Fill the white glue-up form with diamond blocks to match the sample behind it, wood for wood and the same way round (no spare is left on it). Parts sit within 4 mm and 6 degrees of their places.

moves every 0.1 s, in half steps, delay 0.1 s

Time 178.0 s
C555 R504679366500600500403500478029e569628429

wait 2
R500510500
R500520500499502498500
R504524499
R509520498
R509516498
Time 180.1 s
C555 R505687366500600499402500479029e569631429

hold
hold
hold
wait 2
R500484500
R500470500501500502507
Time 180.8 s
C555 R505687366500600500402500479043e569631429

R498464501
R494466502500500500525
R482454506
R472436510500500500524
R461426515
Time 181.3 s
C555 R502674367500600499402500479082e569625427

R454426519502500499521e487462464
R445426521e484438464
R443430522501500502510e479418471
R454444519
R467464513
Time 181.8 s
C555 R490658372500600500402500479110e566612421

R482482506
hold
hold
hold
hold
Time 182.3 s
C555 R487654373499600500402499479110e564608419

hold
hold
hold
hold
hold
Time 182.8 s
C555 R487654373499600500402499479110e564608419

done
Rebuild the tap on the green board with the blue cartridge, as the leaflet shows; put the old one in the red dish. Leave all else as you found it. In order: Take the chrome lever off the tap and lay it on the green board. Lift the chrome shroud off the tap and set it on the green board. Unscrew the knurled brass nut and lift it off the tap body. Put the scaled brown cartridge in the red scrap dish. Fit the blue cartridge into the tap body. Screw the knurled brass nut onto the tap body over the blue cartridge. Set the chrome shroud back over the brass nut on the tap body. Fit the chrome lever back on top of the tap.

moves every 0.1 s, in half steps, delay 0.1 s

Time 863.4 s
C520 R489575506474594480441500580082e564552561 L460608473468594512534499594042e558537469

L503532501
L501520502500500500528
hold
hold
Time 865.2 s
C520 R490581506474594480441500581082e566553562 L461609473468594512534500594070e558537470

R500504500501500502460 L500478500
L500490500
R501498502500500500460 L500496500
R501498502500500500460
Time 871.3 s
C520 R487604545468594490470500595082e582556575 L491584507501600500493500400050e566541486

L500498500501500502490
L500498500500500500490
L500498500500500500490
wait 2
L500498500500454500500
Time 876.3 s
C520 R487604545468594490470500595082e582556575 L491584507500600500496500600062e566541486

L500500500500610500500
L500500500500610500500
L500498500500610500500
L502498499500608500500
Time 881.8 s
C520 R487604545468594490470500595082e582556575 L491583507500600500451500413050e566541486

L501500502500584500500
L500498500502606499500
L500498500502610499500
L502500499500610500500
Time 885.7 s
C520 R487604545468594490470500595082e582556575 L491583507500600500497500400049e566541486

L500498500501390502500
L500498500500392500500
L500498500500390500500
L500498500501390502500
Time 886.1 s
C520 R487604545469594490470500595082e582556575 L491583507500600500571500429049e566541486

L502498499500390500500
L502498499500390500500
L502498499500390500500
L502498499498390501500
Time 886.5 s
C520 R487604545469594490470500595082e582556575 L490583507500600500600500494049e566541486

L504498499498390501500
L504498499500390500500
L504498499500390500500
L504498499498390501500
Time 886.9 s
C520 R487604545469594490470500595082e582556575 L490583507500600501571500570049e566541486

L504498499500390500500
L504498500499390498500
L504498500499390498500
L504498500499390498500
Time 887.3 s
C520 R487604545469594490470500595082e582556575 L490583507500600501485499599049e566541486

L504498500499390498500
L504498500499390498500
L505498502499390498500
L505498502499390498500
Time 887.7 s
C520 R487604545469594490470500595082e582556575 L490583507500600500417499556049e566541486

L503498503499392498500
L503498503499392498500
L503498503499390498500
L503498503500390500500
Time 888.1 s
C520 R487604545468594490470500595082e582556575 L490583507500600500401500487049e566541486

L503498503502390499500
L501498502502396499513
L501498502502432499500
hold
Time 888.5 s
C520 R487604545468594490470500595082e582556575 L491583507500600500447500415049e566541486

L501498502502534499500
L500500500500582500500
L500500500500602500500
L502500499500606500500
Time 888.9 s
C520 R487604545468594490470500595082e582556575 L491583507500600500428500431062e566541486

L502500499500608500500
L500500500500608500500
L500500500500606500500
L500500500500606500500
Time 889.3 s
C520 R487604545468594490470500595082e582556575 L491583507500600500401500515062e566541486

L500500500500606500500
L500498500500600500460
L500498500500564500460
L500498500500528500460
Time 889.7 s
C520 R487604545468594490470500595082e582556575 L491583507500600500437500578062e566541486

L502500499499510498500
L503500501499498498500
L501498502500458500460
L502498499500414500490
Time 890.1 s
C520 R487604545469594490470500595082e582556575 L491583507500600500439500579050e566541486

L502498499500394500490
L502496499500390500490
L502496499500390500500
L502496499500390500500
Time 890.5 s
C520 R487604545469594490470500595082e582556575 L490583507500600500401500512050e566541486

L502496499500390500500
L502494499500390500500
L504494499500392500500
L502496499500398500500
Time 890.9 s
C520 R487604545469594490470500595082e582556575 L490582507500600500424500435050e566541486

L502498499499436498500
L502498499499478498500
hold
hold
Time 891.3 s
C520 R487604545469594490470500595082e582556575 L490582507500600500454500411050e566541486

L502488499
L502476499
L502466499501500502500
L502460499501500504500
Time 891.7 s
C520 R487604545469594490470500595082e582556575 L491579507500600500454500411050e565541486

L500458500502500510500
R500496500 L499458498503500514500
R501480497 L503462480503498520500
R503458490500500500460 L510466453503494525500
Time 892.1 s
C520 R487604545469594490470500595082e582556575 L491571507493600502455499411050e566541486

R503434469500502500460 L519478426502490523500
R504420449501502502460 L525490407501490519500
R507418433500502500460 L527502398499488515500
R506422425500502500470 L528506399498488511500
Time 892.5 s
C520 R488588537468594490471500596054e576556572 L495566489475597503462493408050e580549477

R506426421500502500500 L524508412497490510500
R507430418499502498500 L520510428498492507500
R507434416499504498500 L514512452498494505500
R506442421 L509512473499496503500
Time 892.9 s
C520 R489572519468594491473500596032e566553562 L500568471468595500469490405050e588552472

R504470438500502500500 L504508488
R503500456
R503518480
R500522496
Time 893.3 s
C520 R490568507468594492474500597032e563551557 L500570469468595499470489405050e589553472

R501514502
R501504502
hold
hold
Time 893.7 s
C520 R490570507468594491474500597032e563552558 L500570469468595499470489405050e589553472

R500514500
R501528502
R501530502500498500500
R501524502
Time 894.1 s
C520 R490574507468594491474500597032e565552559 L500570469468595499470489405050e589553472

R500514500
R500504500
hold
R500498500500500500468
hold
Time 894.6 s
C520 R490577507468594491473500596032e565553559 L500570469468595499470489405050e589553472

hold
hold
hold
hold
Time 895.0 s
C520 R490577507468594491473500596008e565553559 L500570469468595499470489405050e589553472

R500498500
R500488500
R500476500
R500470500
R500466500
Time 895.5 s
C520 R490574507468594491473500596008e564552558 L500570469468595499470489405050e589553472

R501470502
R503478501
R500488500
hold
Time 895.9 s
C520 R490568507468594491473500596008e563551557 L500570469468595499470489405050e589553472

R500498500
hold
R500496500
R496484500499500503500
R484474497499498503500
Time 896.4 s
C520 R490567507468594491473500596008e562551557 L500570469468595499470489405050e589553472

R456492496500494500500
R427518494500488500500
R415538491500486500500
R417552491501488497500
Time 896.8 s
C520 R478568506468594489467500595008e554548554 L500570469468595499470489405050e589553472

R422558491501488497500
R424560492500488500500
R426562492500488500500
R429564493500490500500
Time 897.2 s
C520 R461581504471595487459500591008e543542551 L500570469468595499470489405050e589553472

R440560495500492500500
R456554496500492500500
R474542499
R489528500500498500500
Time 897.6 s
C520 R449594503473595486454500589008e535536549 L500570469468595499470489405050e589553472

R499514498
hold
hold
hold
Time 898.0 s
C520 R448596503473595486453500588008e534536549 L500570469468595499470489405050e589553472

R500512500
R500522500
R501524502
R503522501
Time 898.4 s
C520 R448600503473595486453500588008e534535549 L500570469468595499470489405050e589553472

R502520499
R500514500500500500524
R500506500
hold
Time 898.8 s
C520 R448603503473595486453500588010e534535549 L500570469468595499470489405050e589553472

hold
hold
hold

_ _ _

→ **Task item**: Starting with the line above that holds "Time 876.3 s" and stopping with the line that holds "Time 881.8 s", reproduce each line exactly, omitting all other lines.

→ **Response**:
Time 876.3 s
C520 R487604545468594490470500595082e582556575 L491584507500600500496500600062e566541486

L500500500500610500500
L500500500500610500500
L500498500500610500500
L502498499500608500500
Time 881.8 s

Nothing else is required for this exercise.